In hindsight, it was pretty clear what HBO was up to The last of us wanted to eliminate one of the best moments of the source material. Back in episode threeJoel and Ellie find a deceased Mortal Kombat II Arcade cabinet, prompting the young girl to excitedly tell her grumpy guardian about Mileena’s iconic death, during which she eats her enemy and vomits their bones out. The game is a fictional arcade game called The turning she tells Joel, and for those of us familiar with the game and its DLC chapter, left behindthis was a pretty strong indication of it The turningHBO’s iconic moment in this DLC’s adaptation would also be altered. Sure enough it was. While the feel is still fun, the use of Mortal Kombat instead of The turning both brim with corporate synergies between PlayStation Productions and Warner Bros. Discovery, and miss a moment of tragic wonder that was a segment standout in the original left behind DLC.
The last of us Games are filled with in-universe media. As Joel and Ellie make their way through Naughty Dog’s version of a post-apocalyptic America, the two frequently stumble upon remnants of the world before the Cordyceps fungus destroyed polite society, and talk about it at length. Wild Starlighta comic series that functions as a collector’s item The Last of Us Part I, is a personal favorite of Ellie’s. It’s a science fiction series based on a character named Dr. Follows Daniela Star who goes on adventures across the galaxy. As you collect these comics throughout the game, you’ll get bits of the story from the blurbs on the back of each volume, but the real value of them is in the way they expand on Ellie’s character in both games. She develops a fascination with outer space and wishes she could have been an astronaut in a world not destroyed by infection, and Dr. Star’s catchphrase “to the edge of the universe and back, endure and survive” is a thematic touchstone.
Elsewhere, Joel and Ellie find an advertisement for a movie called Dawn of the Wolf this is clearly a tribute to the dusk Series that Joel watched with his daughter Sarah just before the outbreak.

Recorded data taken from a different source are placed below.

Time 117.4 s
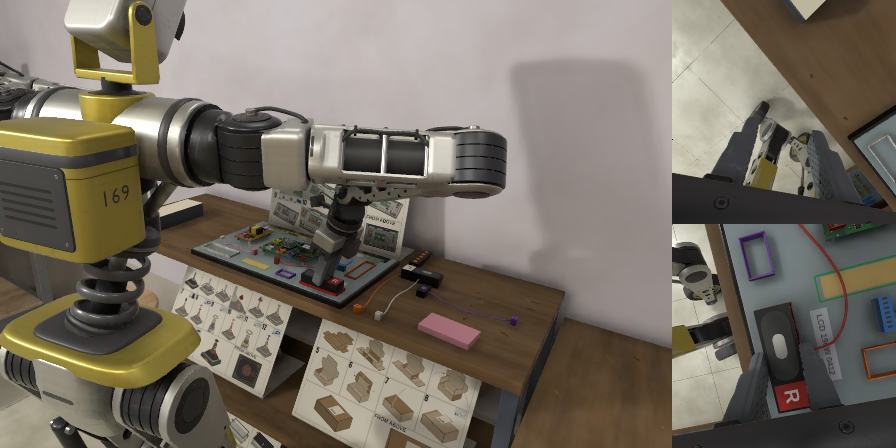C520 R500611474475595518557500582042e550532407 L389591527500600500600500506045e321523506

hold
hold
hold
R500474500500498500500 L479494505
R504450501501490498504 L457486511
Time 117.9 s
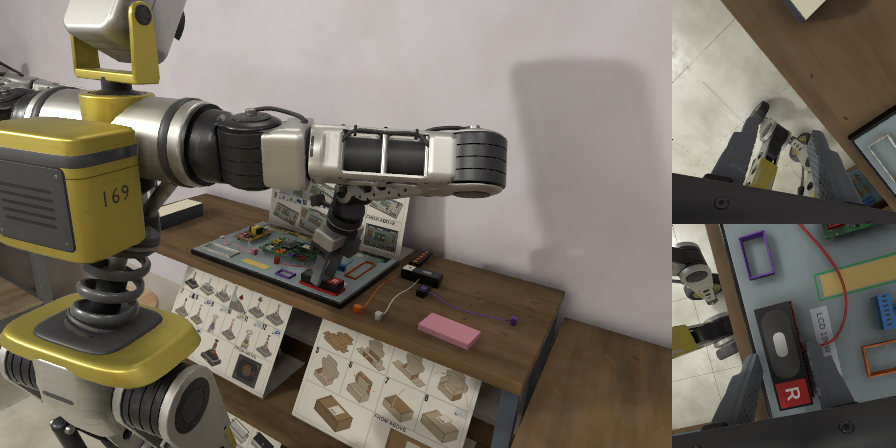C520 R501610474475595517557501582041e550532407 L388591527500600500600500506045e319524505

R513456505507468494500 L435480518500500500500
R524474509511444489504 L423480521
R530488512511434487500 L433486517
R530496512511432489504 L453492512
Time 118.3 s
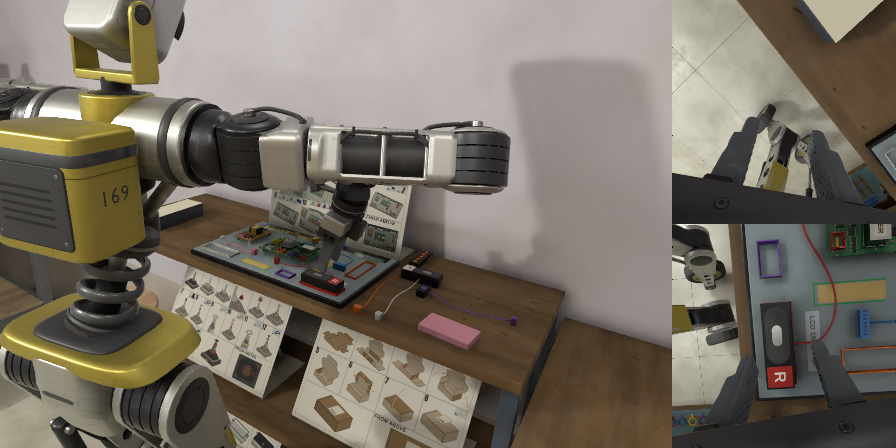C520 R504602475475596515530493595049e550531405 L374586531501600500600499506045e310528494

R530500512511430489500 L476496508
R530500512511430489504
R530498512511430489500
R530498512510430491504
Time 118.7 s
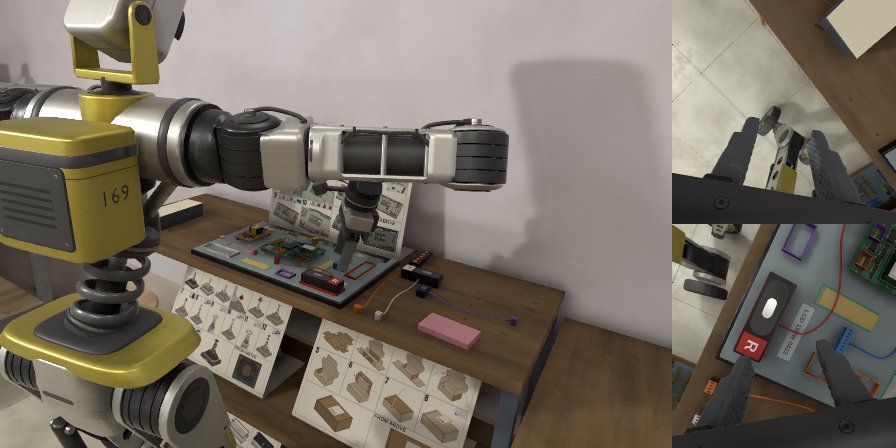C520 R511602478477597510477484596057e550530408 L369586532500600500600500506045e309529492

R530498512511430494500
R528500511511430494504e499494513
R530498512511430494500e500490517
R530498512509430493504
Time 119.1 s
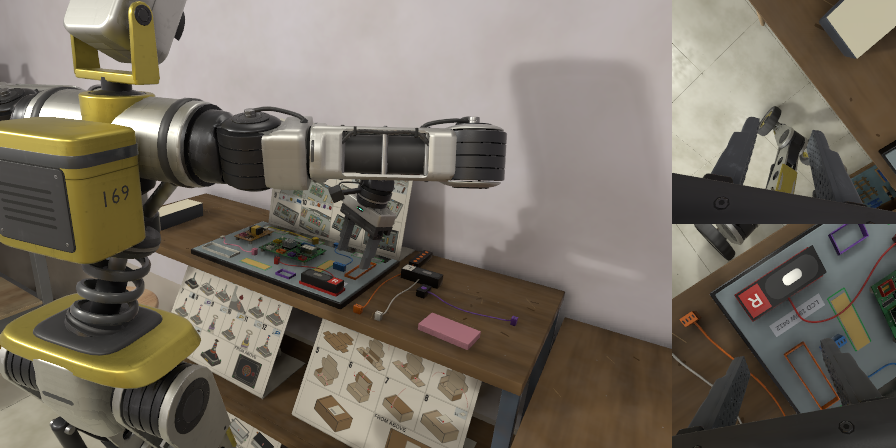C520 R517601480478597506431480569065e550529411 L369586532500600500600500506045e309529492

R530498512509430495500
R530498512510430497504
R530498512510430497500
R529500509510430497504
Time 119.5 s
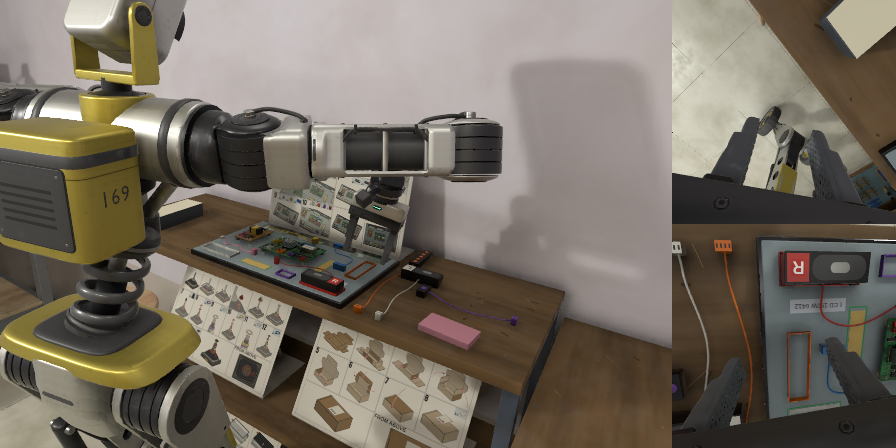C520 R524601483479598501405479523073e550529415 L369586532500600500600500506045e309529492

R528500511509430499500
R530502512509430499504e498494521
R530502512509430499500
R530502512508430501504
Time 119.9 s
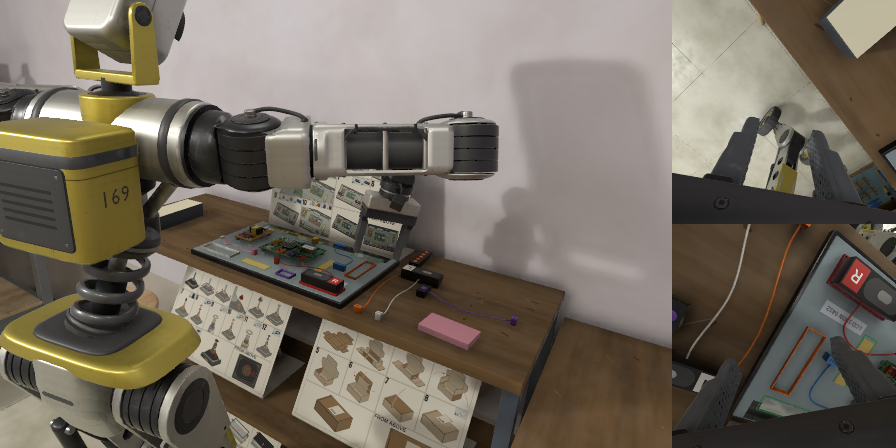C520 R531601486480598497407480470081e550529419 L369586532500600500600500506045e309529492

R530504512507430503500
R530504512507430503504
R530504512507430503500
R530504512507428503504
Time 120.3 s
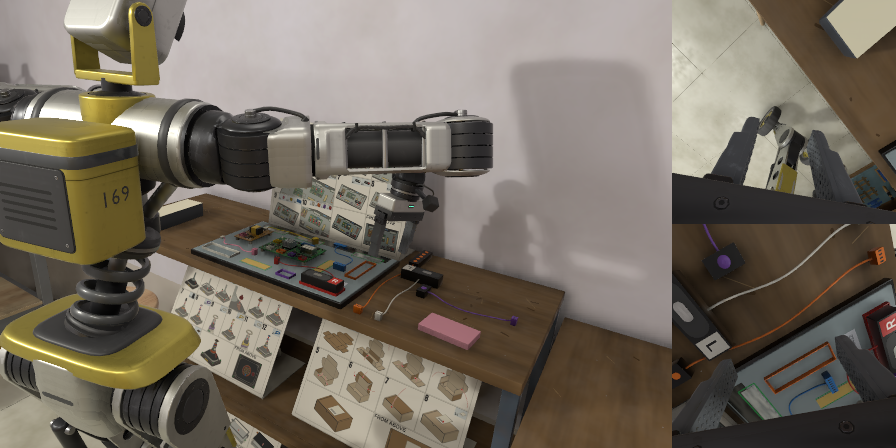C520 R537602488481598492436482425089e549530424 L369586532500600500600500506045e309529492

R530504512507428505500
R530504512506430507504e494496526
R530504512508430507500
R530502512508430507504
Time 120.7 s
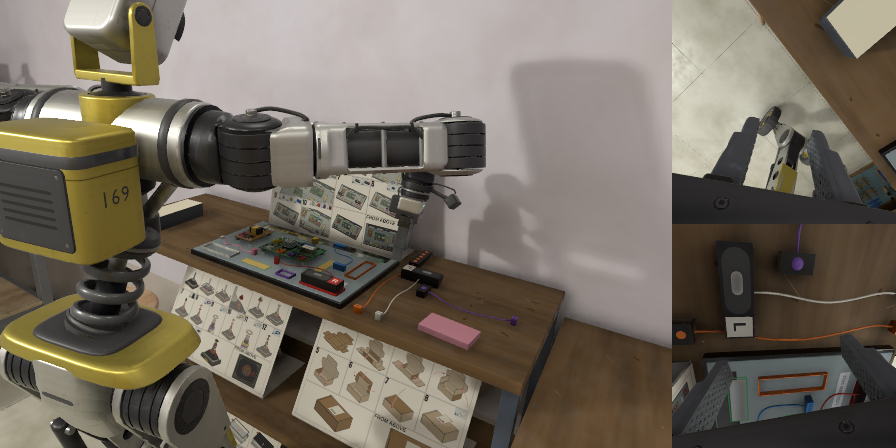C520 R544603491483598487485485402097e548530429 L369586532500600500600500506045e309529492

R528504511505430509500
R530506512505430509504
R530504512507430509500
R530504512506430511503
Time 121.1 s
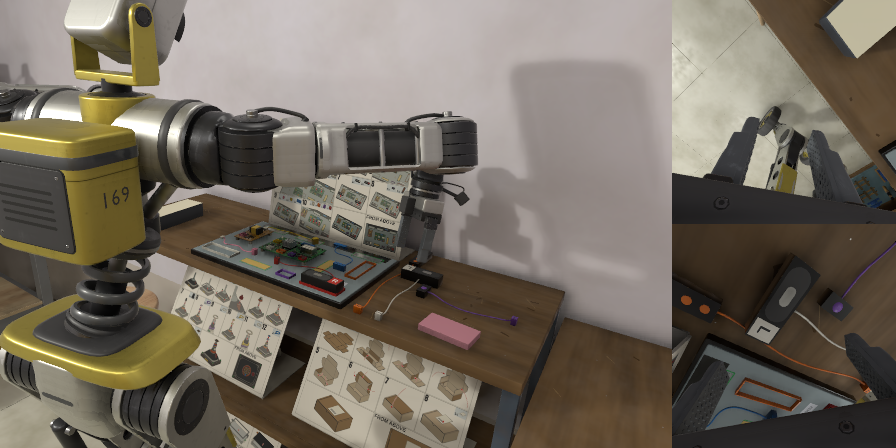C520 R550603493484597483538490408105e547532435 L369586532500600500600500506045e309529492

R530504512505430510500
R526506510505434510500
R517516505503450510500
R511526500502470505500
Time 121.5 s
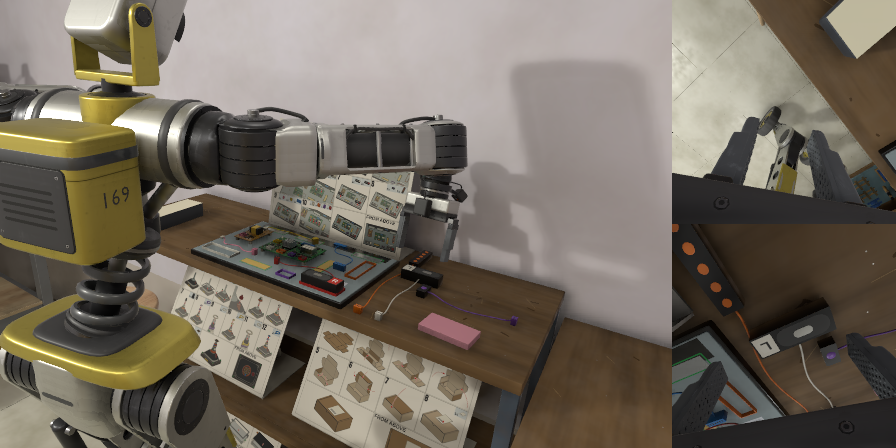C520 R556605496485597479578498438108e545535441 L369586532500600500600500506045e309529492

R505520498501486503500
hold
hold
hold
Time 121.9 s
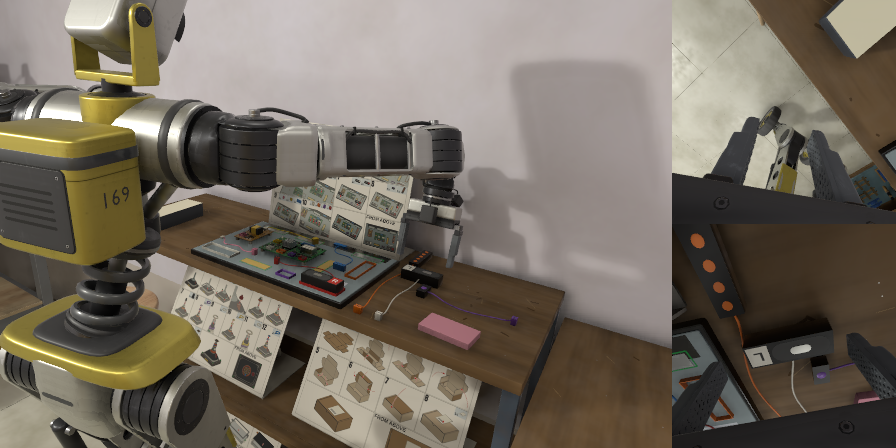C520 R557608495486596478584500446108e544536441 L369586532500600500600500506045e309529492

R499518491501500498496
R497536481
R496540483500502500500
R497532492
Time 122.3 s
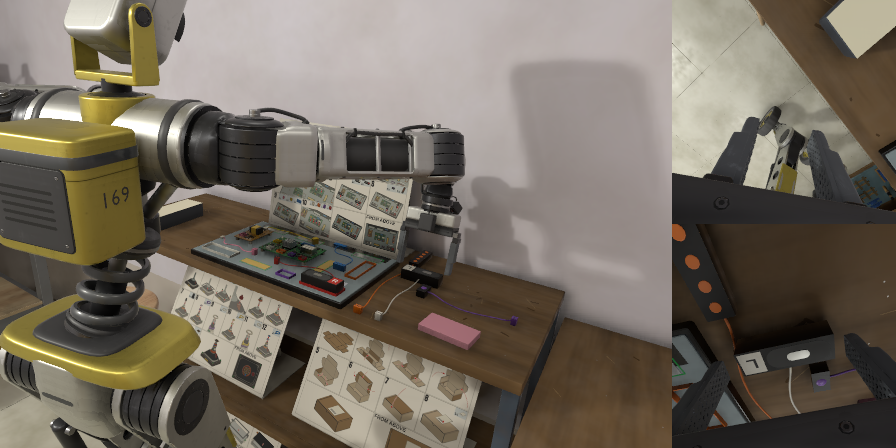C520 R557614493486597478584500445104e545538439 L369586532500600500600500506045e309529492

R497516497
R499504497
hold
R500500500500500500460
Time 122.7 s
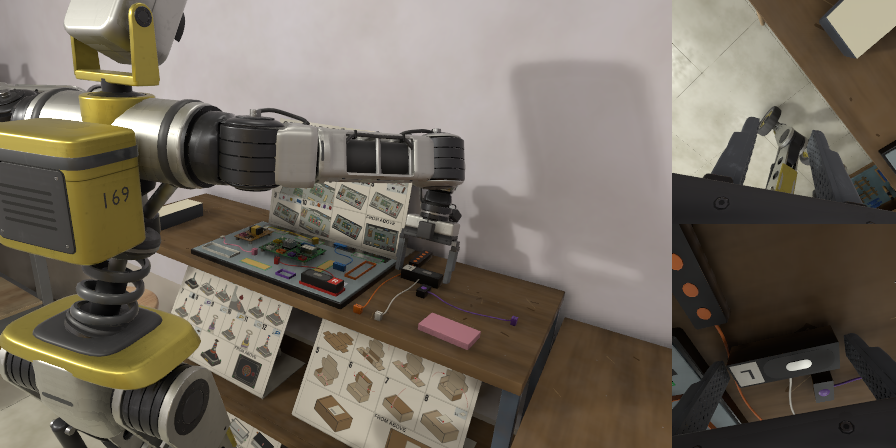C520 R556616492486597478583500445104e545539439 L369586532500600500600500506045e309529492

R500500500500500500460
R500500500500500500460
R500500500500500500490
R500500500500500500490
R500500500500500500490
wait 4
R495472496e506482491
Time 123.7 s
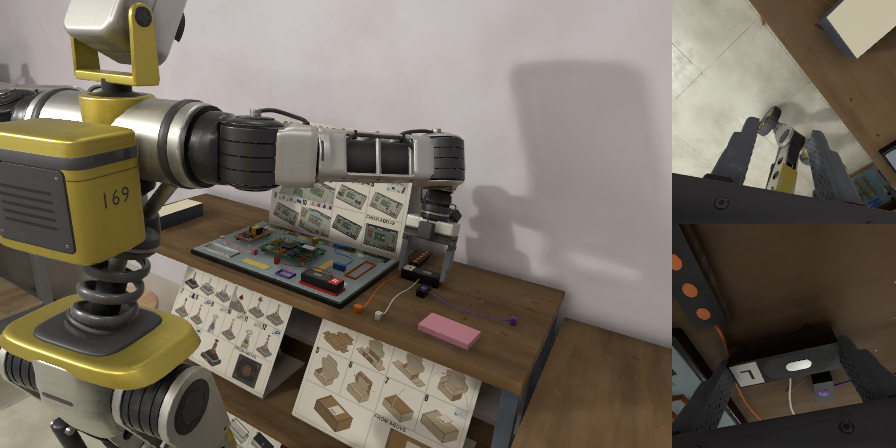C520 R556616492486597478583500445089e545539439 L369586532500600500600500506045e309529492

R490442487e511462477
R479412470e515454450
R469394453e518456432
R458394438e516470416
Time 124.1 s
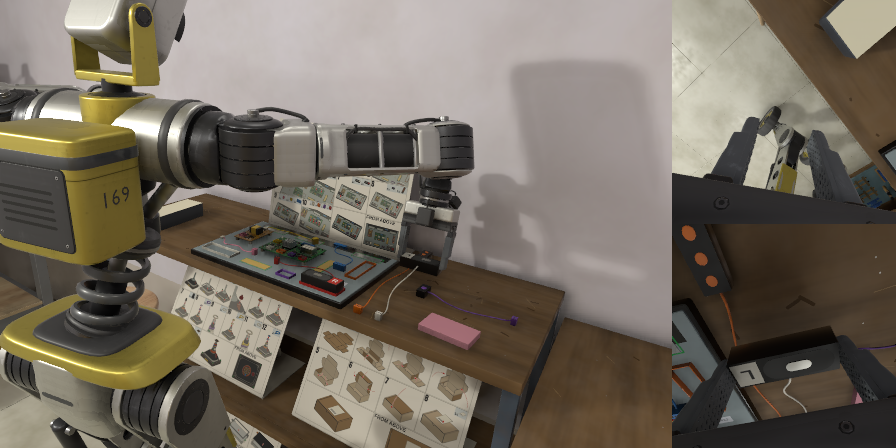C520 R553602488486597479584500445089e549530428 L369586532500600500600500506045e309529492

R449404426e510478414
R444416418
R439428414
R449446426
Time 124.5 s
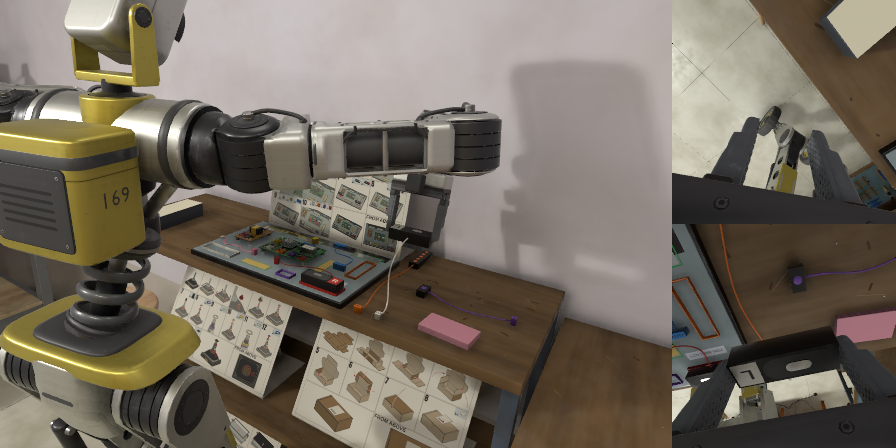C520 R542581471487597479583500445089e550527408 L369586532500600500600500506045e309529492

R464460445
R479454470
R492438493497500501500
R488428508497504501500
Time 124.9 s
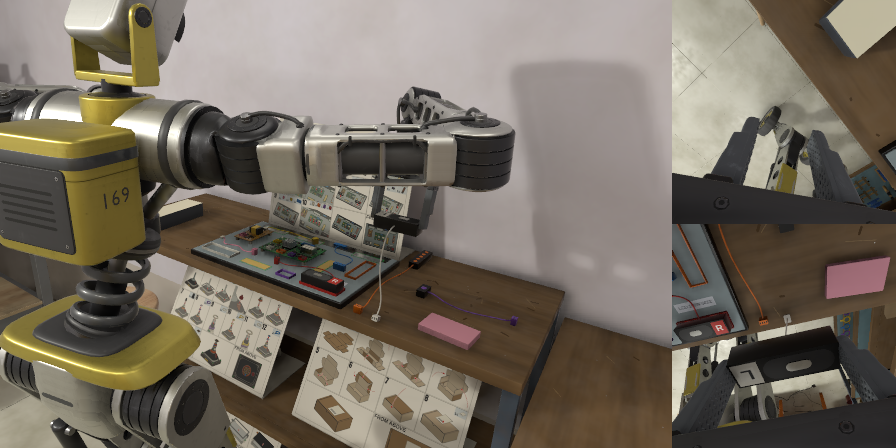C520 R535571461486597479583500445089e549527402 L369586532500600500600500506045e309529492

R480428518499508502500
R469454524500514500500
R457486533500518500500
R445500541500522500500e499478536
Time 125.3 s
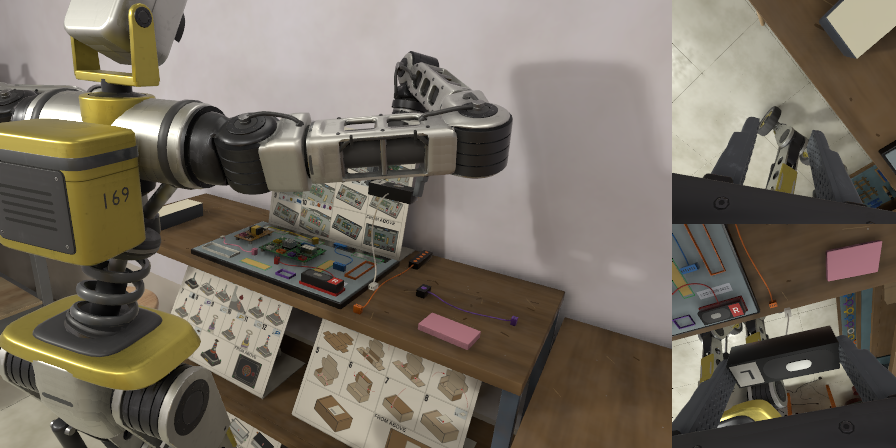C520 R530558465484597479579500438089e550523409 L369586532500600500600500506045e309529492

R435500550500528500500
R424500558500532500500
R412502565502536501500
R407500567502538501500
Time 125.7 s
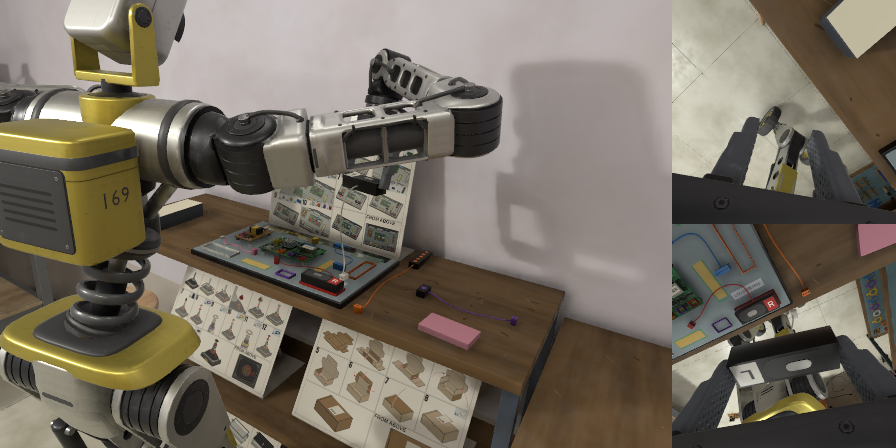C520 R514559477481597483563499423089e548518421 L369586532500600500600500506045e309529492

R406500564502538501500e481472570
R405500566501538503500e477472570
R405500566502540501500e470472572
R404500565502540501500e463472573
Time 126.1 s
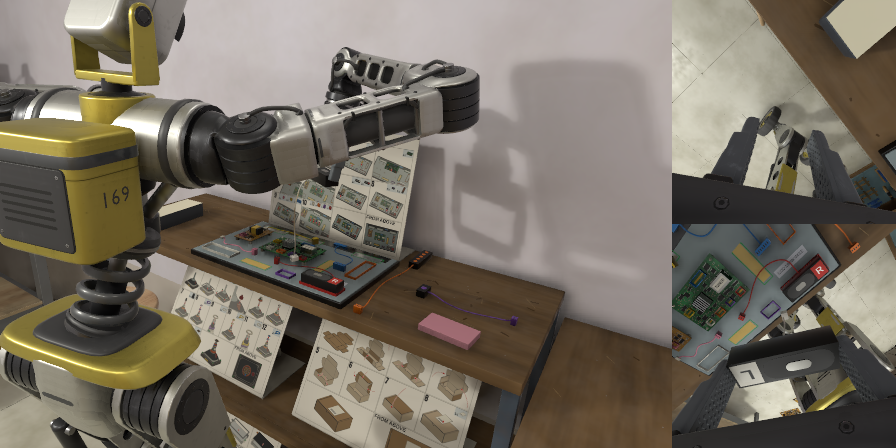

Both Wild Starlight And Dawn of the Wolf appear in the seventh installment of the series, which serve both as a knowing nod to old fans and a talking point about how characters like Ellie and her best friend and first love Riley, who were born after the apocalypse, lack much cultural context for that what the world was like before.
However, the show also includes a few more real-world brands to illustrate these concepts. During Ellie and Riley’s mall date in episode seven, they pass a Victoria’s Secret and realize how ridiculous and impractical lingerie seems in a world where they live in military boarding schools and join revolutionary groups like the Fireflies. It’s a beautiful scene and allows for a little flirtatious banter for Ellie and Riley as they continue to explore the abandoned mall, but it also underscores the reality that TV shows are more likely to enter into product placement deals with real-life brands than games, leading to a departure from that Source material in an episode that their adaptation mostly plays pretty straight forward (heh).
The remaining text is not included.